Advice to Plans and Participants

Questions advisers are asking
Reported by Fred Reish and Joan Neri
Art by June Kim

ADVISER QUESTION: I am a registered investment adviser (RIA) who provides investment services to Employee Retirement Income Security Act (ERISA) retirement plans, individual retirement accounts (IRAs) and individual plan participants. I acknowledge my ERISA fiduciary status when I provide advice to these clients. I understand that Department of Labor (DOL) investigations of advisers are on the rise. I believe everything is in order, but is there anything I should be concerned about?

ANSWER: Maybe. The DOL is especially looking for prohibited transactions (PTs) that have been committed.

408(b)(2) fee disclosures now play an important role in DOL investigations. These investigations include specific questions about such disclosures. We are also seeing the Securities and Exchange Commission (SEC) raise prohibited transaction issues about plans and IRAs it encounters in its examinations.

Whenever a fiduciary adviser makes investment recommendations to an ERISA plan and earns $1,000 or more in the course of performing those services, the adviser is a “covered service provider” (CSP) under the 408(b)(2) disclosure rule. Similarly, if an individual participant hires an investment adviser to provide investment advice about his account and the adviser is paid $1,000 or more out of it, the adviser is a fiduciary CSP. As a result, the adviser needs to disclose his services, compensation and status, as an ERISA fiduciary and RIA, or the engagement would be a prohibited transaction.

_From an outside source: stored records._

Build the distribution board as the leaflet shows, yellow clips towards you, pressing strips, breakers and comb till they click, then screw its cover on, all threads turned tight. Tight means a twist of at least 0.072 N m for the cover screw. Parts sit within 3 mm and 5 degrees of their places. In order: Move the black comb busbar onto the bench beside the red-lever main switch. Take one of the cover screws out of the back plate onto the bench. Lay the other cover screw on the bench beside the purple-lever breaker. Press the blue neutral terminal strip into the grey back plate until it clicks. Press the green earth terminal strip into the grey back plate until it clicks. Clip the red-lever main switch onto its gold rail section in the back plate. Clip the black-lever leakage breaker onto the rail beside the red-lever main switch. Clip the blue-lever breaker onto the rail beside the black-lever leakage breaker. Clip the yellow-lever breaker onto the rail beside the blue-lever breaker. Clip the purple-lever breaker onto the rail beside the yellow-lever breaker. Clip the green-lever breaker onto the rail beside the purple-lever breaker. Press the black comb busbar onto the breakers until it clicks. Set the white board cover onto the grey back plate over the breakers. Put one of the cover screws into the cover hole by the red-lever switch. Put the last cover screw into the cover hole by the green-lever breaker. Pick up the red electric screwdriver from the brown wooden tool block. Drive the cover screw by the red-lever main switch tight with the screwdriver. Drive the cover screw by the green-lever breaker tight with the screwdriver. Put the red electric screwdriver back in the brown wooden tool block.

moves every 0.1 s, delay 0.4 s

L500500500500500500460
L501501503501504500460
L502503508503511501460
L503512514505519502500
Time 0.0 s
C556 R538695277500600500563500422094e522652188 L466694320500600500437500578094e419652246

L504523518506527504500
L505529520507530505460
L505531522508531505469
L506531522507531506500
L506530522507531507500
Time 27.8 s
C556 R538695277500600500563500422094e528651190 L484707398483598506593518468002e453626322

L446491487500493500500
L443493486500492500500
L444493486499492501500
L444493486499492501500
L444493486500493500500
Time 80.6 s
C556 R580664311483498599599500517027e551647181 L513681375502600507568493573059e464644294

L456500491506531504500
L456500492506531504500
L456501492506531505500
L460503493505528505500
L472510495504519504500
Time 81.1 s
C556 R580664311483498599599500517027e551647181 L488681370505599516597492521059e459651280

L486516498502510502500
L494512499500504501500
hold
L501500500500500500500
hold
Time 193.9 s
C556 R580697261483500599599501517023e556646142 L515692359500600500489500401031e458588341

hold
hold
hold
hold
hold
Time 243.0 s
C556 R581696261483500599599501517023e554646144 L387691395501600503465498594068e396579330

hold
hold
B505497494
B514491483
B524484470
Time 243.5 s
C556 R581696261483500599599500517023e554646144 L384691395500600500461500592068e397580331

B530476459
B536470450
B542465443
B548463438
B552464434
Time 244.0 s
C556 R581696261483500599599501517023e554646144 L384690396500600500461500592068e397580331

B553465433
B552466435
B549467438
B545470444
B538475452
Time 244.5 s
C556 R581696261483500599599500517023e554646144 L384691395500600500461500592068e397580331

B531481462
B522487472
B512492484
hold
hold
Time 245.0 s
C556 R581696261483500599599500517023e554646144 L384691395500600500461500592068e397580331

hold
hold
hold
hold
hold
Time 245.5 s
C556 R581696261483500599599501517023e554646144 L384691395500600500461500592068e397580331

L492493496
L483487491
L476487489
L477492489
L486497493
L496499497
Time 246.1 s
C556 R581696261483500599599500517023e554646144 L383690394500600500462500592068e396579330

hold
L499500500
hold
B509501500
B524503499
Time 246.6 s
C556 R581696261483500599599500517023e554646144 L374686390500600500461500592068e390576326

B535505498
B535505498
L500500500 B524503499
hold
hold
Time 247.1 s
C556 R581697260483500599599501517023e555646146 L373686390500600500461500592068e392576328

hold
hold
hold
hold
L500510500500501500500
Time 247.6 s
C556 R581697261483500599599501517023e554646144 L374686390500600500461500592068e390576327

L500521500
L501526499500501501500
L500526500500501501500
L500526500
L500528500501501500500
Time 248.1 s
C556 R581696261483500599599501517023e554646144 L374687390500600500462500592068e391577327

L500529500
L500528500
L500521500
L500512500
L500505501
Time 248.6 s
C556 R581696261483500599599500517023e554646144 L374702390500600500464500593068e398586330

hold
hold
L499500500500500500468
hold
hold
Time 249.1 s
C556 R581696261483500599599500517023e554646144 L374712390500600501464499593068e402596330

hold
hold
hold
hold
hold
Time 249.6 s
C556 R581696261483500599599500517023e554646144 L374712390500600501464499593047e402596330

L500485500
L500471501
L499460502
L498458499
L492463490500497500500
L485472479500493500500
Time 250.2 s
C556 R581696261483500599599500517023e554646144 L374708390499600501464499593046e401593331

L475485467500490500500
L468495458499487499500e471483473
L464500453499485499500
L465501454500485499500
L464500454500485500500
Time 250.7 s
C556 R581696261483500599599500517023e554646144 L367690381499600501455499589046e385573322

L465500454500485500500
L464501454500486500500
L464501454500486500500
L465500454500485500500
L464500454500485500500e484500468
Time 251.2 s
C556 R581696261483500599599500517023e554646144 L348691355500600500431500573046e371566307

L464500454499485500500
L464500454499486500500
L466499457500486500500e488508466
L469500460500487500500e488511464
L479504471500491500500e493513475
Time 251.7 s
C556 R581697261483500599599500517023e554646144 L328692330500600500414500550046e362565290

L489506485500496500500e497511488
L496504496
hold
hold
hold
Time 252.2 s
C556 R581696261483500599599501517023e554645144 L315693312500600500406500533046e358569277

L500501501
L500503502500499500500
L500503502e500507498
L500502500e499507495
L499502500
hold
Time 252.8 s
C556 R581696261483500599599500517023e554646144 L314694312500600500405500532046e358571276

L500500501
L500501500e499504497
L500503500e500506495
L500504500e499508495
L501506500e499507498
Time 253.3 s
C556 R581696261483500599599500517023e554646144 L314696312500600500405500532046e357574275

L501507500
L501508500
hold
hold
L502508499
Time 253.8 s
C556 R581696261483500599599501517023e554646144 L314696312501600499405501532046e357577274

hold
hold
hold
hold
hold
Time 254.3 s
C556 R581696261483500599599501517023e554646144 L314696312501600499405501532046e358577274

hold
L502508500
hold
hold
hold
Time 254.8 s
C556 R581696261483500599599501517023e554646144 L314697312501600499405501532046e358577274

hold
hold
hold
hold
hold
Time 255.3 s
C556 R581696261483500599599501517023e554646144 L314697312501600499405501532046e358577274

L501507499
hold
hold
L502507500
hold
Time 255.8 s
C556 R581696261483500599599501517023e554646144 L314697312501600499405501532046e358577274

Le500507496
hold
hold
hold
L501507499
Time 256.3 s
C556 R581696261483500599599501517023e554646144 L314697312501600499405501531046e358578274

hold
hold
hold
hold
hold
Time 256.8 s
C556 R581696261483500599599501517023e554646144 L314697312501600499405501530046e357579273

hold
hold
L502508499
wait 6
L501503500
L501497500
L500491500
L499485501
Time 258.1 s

A nonfiduciary adviser can also be a CSP. For instance, a representative of a broker/dealer (B/D), or financial adviser, who is not a fiduciary but provides investment services to a plan or participants is a CSP if he receives indirect compensation of $1,000 or more from the investments—e.g., insurance commissions or 12b-1 fees.

The failure of a CSP adviser to make the 408(b)(2) disclosures is a prohibited transaction. To correct it, the adviser would need to return his compensation to the plan, plus interest. He would also need to file a Form 5330 with the Internal Revenue Service (IRS) and pay a 15% excise tax on the amount involved.

But not all retirement plans are covered by the 408(b)(2) disclosure rule. 408(b)(2) does not apply to simplified employee pension plans (SEPs) and savings incentive match plan for employee (SIMPLE) IRAs. Also, 408(b)(2) does not apply to non-ERISA plans, such as IRAs and so-called “one-person” plans—retirement plans that cover only the owner or the owner and his or her spouse. As a result, the written disclosures are not required.

However, the Internal Revenue Code (IRC) prohibited transaction rules apply to IRAs—including SEPs and SIMPLEs—and to one-person, non-ERISA plans. These rules mirror ERISA’s PT rules. Both the IRC and ERISA prohibit fiduciary advisers from receiving “additional” compensation for their advice. That could occur where a fiduciary adviser receives a stated fee and then also receives compensation from the investments he recommends. In other words, advisers are prohibited from receiving any compensation above and beyond their stated fees if that additional compensation is because of their investment advice.

Here are some examples of where the DOL has found prohibited transactions:

• In one case, a fiduciary received 12b-1 fees from mutual funds he recommended—along with the adviser’s stated fee. The additional compensation was a prohibited transaction.

• In a second case, a fiduciary adviser received a finder’s fee from a hedge fund he recommended to his plans.

• A third example is where a fiduciary recommended his own firm’s collective investment trust (CIT) to retirement plans. In that case, the adviser was receiving both his stated fee for advice to the plans and his fee for managing the CIT. The adviser was required to return the management fees for the CIT to the plans, together with interest.

While these examples are about fiduciary advisers, they are also informative for nonfiduciary advisers. The DOL’s proposal to broaden the definition of fiduciary investment advice means almost any recommendation of an investment or investment manager to a plan, participant or IRA owner could be considered a fiduciary act.

Fred Reish is chair of the Financial Services ERISA practice at the law firm Dirnker, Biddle & Reath. A nationally recognized expert in employee benefits law, Reish has written four books and many articles on the Employee Retirement Income Security Act (ERISA), Internal Revenue Service (IRS) and Department of Labor (DOL) audits, as well as pension plan disputes. Joan Neri, who has been associated with the firm since 1988, is counsel on the Employee Benefits and Executive Compensation Practice Group. Her practice focuses on all aspects of employee benefits counseling.